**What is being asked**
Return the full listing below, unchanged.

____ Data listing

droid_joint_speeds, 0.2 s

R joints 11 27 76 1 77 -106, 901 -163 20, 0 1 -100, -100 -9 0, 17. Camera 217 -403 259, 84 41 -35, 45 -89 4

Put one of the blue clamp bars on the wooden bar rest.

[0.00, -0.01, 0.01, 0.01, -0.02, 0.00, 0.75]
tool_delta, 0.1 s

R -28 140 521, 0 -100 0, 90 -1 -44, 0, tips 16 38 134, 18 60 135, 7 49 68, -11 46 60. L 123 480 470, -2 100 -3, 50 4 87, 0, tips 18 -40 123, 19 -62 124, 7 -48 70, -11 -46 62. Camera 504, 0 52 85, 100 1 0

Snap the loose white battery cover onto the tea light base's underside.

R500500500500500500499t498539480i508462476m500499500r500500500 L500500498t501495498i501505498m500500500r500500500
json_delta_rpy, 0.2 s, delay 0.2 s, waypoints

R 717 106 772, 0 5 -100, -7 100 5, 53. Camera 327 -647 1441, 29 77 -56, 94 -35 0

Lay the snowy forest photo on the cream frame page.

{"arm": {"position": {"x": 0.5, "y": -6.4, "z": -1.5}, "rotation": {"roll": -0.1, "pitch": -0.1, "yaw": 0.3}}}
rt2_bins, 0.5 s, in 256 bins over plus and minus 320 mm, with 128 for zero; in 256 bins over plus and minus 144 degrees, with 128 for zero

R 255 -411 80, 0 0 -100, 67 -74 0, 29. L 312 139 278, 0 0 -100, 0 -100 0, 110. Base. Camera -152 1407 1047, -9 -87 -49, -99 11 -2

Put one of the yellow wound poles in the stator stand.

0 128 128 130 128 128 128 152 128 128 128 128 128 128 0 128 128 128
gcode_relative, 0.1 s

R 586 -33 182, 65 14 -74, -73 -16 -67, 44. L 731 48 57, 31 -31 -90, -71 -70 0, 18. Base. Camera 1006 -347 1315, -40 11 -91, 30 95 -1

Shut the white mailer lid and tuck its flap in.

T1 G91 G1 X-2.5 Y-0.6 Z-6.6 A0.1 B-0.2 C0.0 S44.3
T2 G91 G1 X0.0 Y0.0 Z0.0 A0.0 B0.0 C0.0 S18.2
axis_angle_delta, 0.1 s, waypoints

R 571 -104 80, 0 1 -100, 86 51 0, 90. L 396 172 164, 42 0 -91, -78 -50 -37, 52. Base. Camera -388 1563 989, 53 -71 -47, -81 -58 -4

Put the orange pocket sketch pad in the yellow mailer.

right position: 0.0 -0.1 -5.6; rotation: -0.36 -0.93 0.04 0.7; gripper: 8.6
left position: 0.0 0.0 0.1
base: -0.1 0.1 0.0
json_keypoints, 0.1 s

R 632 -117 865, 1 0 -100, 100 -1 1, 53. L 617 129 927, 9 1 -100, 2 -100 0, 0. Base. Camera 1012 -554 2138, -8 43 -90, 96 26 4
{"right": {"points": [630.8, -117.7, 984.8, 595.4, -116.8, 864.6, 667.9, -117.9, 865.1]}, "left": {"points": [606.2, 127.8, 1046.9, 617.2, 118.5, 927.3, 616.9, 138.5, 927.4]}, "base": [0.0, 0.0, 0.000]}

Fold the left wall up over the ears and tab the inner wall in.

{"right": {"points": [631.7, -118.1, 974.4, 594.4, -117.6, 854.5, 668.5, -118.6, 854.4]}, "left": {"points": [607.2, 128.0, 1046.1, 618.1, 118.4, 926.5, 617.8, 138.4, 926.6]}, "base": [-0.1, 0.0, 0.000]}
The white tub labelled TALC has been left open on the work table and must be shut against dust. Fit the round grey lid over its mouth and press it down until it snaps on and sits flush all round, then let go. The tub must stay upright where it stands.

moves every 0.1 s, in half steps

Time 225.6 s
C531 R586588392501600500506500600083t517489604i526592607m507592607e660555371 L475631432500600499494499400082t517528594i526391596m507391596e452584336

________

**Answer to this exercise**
droid_joint_speeds, 0.2 s

R joints 11 27 76 1 77 -106, 901 -163 20, 0 1 -100, -100 -9 0, 17. Camera 217 -403 259, 84 41 -35, 45 -89 4

Put one of the blue clamp bars on the wooden bar rest.

[0.00, -0.01, 0.01, 0.01, -0.02, 0.00, 0.75]
tool_delta, 0.1 s

R -28 140 521, 0 -100 0, 90 -1 -44, 0, tips 16 38 134, 18 60 135, 7 49 68, -11 46 60. L 123 480 470, -2 100 -3, 50 4 87, 0, tips 18 -40 123, 19 -62 124, 7 -48 70, -11 -46 62. Camera 504, 0 52 85, 100 1 0

Snap the loose white battery cover onto the tea light base's underside.

R500500500500500500499t498539480i508462476m500499500r500500500 L500500498t501495498i501505498m500500500r500500500
json_delta_rpy, 0.2 s, delay 0.2 s, waypoints

R 717 106 772, 0 5 -100, -7 100 5, 53. Camera 327 -647 1441, 29 77 -56, 94 -35 0

Lay the snowy forest photo on the cream frame page.

{"arm": {"position": {"x": 0.5, "y": -6.4, "z": -1.5}, "rotation": {"roll": -0.1, "pitch": -0.1, "yaw": 0.3}}}
rt2_bins, 0.5 s, in 256 bins over plus and minus 320 mm, with 128 for zero; in 256 bins over plus and minus 144 degrees, with 128 for zero

R 255 -411 80, 0 0 -100, 67 -74 0, 29. L 312 139 278, 0 0 -100, 0 -100 0, 110. Base. Camera -152 1407 1047, -9 -87 -49, -99 11 -2

Put one of the yellow wound poles in the stator stand.

0 128 128 130 128 128 128 152 128 128 128 128 128 128 0 128 128 128
gcode_relative, 0.1 s

R 586 -33 182, 65 14 -74, -73 -16 -67, 44. L 731 48 57, 31 -31 -90, -71 -70 0, 18. Base. Camera 1006 -347 1315, -40 11 -91, 30 95 -1

Shut the white mailer lid and tuck its flap in.

T1 G91 G1 X-2.5 Y-0.6 Z-6.6 A0.1 B-0.2 C0.0 S44.3
T2 G91 G1 X0.0 Y0.0 Z0.0 A0.0 B0.0 C0.0 S18.2
axis_angle_delta, 0.1 s, waypoints

R 571 -104 80, 0 1 -100, 86 51 0, 90. L 396 172 164, 42 0 -91, -78 -50 -37, 52. Base. Camera -388 1563 989, 53 -71 -47, -81 -58 -4

Put the orange pocket sketch pad in the yellow mailer.

right position: 0.0 -0.1 -5.6; rotation: -0.36 -0.93 0.04 0.7; gripper: 8.6
left position: 0.0 0.0 0.1
base: -0.1 0.1 0.0
json_keypoints, 0.1 s

R 632 -117 865, 1 0 -100, 100 -1 1, 53. L 617 129 927, 9 1 -100, 2 -100 0, 0. Base. Camera 1012 -554 2138, -8 43 -90, 96 26 4
{"right": {"points": [630.8, -117.7, 984.8, 595.4, -116.8, 864.6, 667.9, -117.9, 865.1]}, "left": {"points": [606.2, 127.8, 1046.9, 617.2, 118.5, 927.3, 616.9, 138.5, 927.4]}, "base": [0.0, 0.0, 0.000]}

Fold the left wall up over the ears and tab the inner wall in.

{"right": {"points": [631.7, -118.1, 974.4, 594.4, -117.6, 854.5, 668.5, -118.6, 854.4]}, "left": {"points": [607.2, 128.0, 1046.1, 618.1, 118.4, 926.5, 617.8, 138.4, 926.6]}, "base": [-0.1, 0.0, 0.000]}
The white tub labelled TALC has been left open on the work table and must be shut against dust. Fit the round grey lid over its mouth and press it down until it snaps on and sits flush all round, then let go. The tub must stay upright where it stands.

moves every 0.1 s, in half steps

Time 225.6 s
C531 R586588392501600500506500600083t517489604i526592607m507592607e660555371 L475631432500600499494499400082t517528594i526391596m507391596e452584336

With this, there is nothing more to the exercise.